Also 6 Sc. usar. [f. USE v. + -ER1. Cf. OF. useur.]
1. One who has or makes use of a thing; one who uses or employs anything.
c. 1400. Love, Bonavent. Mirr. (1908), 70. So ofte þe maker and þe vsere offendeth god.
a. 1425. trans. Ardernes Treat. Fistula, etc., 8. Þe forseid [counsels] shal giffe a gracious going to þe vser to þe hiȝte of worship.
1467. in Eng. Gilds (1870), 387. That it be so stopped by the doers or vsers therof.
1579. Northbrooke, Dicing (1843), 177. God graunt that the magistrates may set sharpe punishment for the vsers and teachers thereof.
c. 1600. Shaks., Sonn., ix.

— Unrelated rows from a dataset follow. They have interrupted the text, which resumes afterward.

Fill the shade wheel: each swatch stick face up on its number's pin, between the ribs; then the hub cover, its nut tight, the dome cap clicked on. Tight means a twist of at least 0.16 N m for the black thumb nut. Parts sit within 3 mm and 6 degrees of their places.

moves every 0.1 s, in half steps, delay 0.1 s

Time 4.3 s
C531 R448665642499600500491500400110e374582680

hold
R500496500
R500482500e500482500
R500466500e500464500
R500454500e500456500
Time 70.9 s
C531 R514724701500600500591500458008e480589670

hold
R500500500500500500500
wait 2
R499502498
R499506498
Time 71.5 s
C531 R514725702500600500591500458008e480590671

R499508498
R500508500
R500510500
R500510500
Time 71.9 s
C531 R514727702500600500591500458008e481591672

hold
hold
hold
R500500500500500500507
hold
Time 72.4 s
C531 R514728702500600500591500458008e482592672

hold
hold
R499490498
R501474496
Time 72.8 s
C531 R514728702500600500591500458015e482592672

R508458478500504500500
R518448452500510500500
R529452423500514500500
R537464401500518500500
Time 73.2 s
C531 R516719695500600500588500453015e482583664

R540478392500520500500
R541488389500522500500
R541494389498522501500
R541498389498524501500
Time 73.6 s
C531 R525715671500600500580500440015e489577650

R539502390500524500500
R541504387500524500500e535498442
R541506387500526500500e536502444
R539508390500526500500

But beauties waste hath in the world an end, And kept vnvsde the vser so destroyes it.
1626. Donne, Serm. (1640), 675. As he [sc. God] sees him a good or bad user of his graces.
1683. Tryon, Way to Health, 223. These Superfluities are become as it were Essential to the Nature of the Users.
1711. Countrey-Mans Lett. Curat., 58. What tho all our Reformers had been users and readers of the English Service?
1738. Warburton, Div. Legat., I. 84. The utmost Consumption may be made without Injury to the User.
1846. Greener, Sci. Gunnery, p. vii. The safety of the user of guns.
1846. Mozley, Ess. (1878), I. 251. He is a user of Puritanism.
1862. Cornh. Mag., VI. 608. A moderate user of tobacco.
1876. Whitney, Language & its Study, iii. 74. It seeks to save time and labour to the users of language.
1880. Belmont Chronicle (OH), 2 Sept., 3/4. Deceased for many years previous to his death had been an inordinate user of opium.
† 2. Sc. One who puts a writ, etc., in force or execution. Obs.
1576. in Excheq. Rolls Scotl., XX. 504. David Fowlar, usar of the said precept, declarit that he deliverit [it] to John Kellie.
1609. Skene, Reg. Maj., Forme of Proces, 122. The wreit or evident is declared to be fals: And the vser thereof, is punished capitallie.
c. 1630. Sir T. Hope, Minor Practicks (1734), 242. If the King give a Letter of Regress; when the Order of Redemption is used and declared, the User of the Redemption is immediately seased, upon the Sight of the Regress.
† 3. A usurer. Obs.1
1566. Drant, Horace, Sat., I. ii. A viij b. What soeuer cums by vsers skylle, to get, and gender more.
4. north. dial. A useful animal.
1828. Carr, Craven Gloss., s.v., A cow is said to be a good user, when she yields abundance of milk, &c.
1863. Mrs. Toogood, Yorks. Dial. (MS.).